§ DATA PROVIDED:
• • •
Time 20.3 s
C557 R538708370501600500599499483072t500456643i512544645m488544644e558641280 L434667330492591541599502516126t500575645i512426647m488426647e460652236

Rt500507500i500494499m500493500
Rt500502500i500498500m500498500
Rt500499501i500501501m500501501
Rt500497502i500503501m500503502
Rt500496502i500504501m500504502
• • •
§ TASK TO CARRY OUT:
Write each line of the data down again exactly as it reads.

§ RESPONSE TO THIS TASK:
Time 20.3 s
C557 R538708370501600500599499483072t500456643i512544645m488544644e558641280 L434667330492591541599502516126t500575645i512426647m488426647e460652236

Rt500507500i500494499m500493500
Rt500502500i500498500m500498500
Rt500499501i500501501m500501501
Rt500497502i500503501m500503502
Rt500496502i500504501m500504502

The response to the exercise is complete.